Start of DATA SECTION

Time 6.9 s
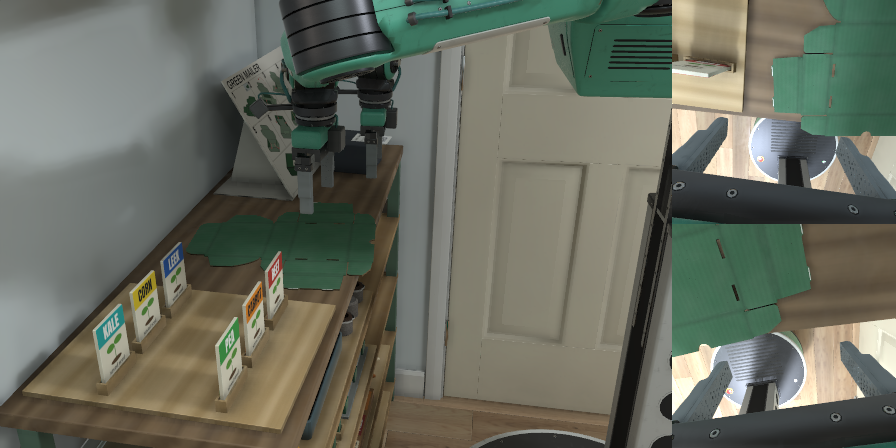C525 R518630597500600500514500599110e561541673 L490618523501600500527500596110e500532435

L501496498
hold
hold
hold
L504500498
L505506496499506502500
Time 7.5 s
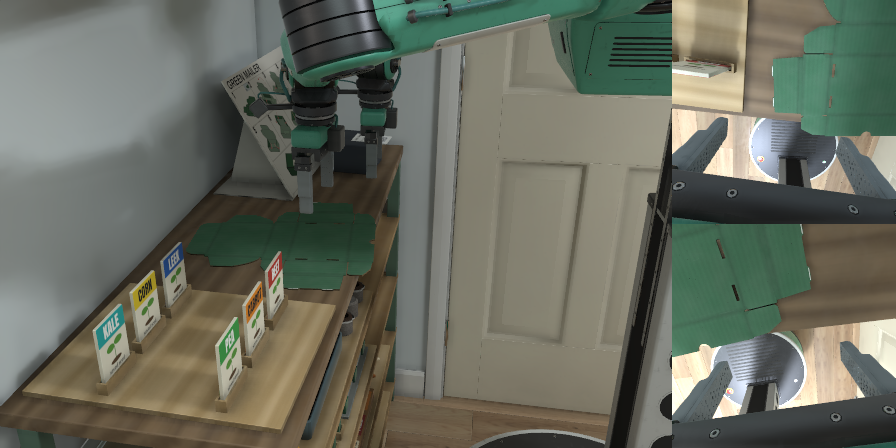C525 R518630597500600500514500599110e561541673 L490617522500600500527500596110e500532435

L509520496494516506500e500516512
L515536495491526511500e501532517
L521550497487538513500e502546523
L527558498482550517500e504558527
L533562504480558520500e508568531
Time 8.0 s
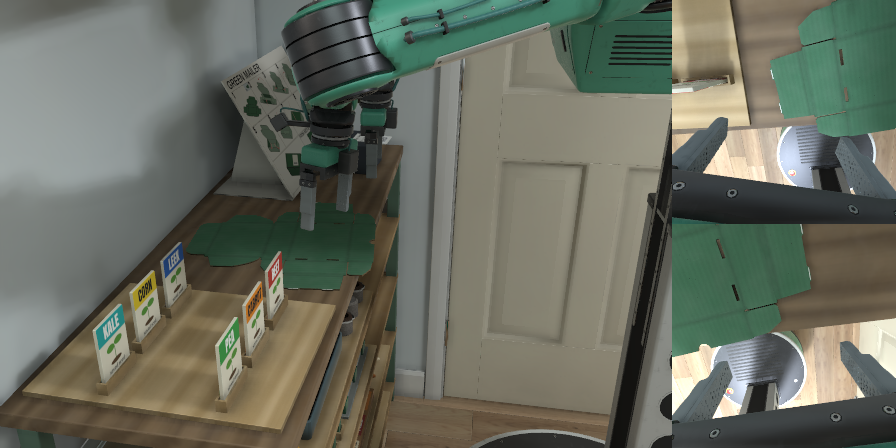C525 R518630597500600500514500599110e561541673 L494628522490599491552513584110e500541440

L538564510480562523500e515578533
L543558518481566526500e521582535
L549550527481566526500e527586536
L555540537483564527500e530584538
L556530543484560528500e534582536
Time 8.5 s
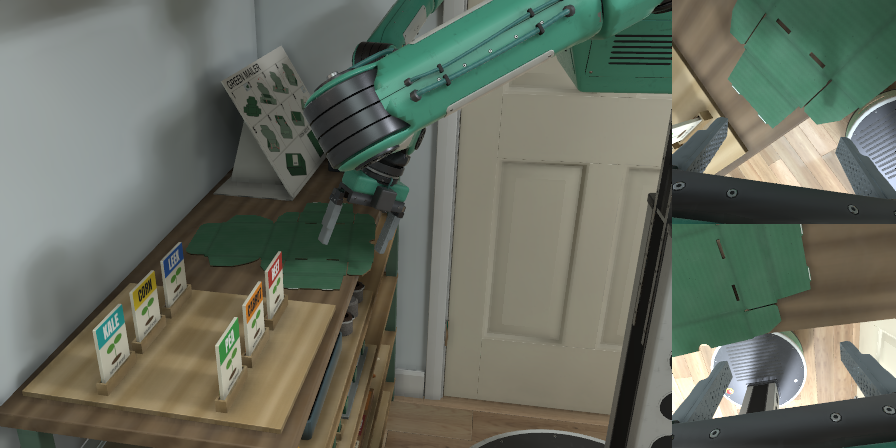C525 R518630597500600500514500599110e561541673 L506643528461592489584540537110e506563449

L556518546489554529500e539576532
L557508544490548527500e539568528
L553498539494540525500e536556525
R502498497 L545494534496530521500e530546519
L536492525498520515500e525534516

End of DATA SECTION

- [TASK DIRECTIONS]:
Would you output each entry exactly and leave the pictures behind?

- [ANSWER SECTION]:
Time 6.9 s
C525 R518630597500600500514500599110e561541673 L490618523501600500527500596110e500532435

L501496498
hold
hold
hold
L504500498
L505506496499506502500
Time 7.5 s
C525 R518630597500600500514500599110e561541673 L490617522500600500527500596110e500532435

L509520496494516506500e500516512
L515536495491526511500e501532517
L521550497487538513500e502546523
L527558498482550517500e504558527
L533562504480558520500e508568531
Time 8.0 s
C525 R518630597500600500514500599110e561541673 L494628522490599491552513584110e500541440

L538564510480562523500e515578533
L543558518481566526500e521582535
L549550527481566526500e527586536
L555540537483564527500e530584538
L556530543484560528500e534582536
Time 8.5 s
C525 R518630597500600500514500599110e561541673 L506643528461592489584540537110e506563449

L556518546489554529500e539576532
L557508544490548527500e539568528
L553498539494540525500e536556525
R502498497 L545494534496530521500e530546519
L536492525498520515500e525534516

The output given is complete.